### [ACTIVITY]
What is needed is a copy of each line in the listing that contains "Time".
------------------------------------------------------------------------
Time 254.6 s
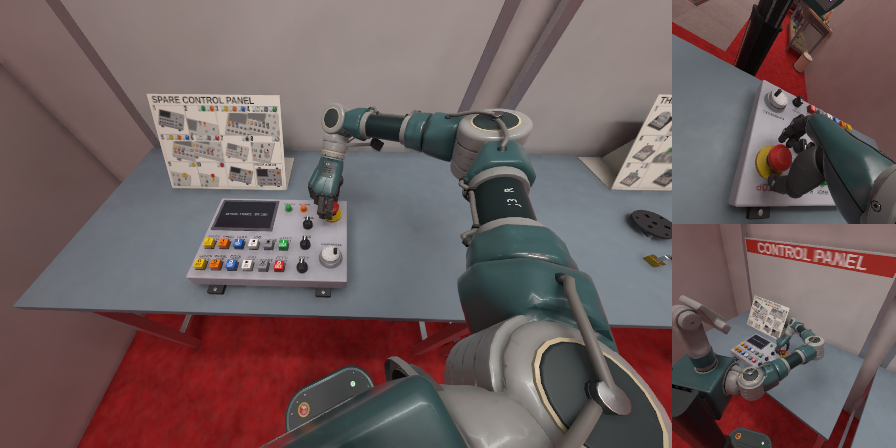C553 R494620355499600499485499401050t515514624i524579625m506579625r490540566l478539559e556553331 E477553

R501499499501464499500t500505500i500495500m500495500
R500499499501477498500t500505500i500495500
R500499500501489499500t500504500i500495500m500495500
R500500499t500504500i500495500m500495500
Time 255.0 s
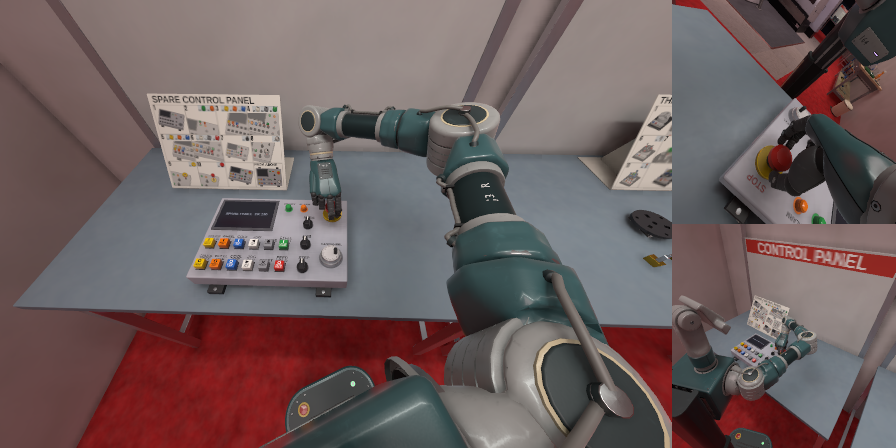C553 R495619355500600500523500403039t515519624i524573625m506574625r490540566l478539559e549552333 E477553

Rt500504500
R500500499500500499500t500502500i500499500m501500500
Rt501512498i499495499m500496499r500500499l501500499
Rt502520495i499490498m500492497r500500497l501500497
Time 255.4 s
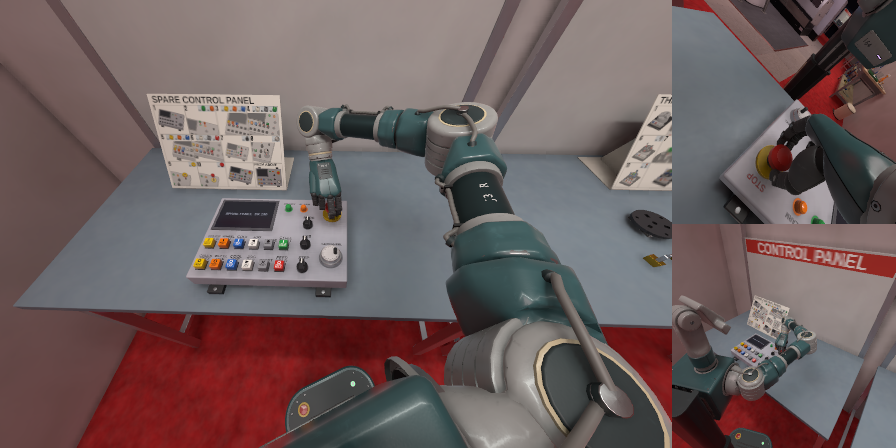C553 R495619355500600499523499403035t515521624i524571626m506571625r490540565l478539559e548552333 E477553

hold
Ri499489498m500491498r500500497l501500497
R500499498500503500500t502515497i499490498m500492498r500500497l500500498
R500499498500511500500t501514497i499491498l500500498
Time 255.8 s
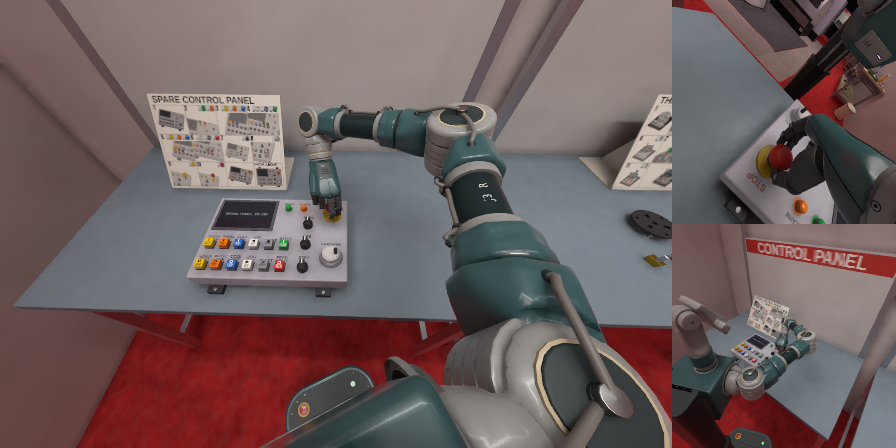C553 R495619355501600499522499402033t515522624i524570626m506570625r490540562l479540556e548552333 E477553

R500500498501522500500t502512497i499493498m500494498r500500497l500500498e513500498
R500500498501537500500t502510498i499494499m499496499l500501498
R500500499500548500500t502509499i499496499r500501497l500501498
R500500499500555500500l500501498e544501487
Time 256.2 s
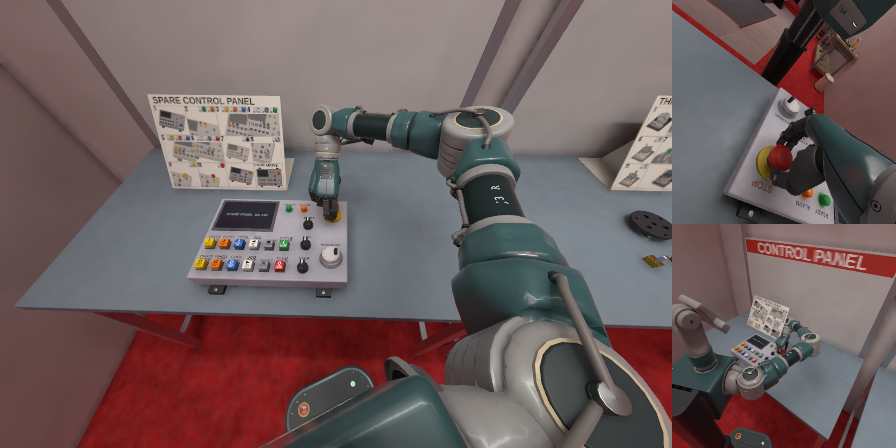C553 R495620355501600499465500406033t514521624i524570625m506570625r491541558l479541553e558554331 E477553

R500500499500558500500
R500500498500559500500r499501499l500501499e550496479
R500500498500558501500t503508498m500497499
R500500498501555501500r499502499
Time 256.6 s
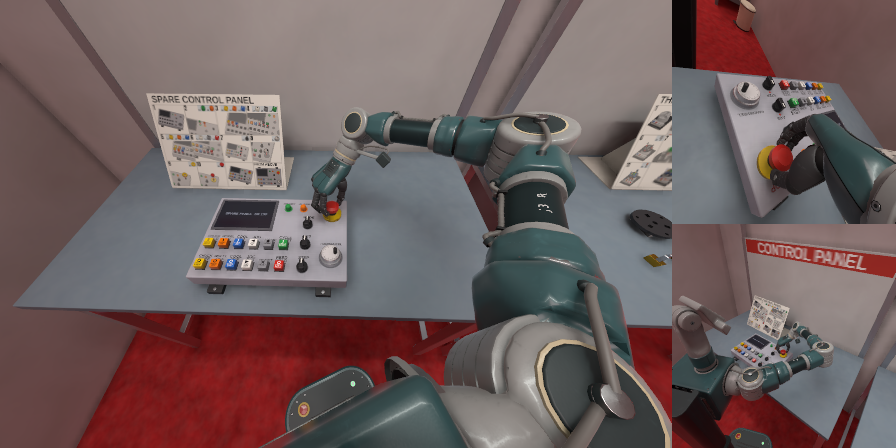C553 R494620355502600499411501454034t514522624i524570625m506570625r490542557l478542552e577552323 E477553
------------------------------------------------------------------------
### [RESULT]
Time 254.6 s
Time 255.0 s
Time 255.4 s
Time 255.8 s
Time 256.2 s
Time 256.6 s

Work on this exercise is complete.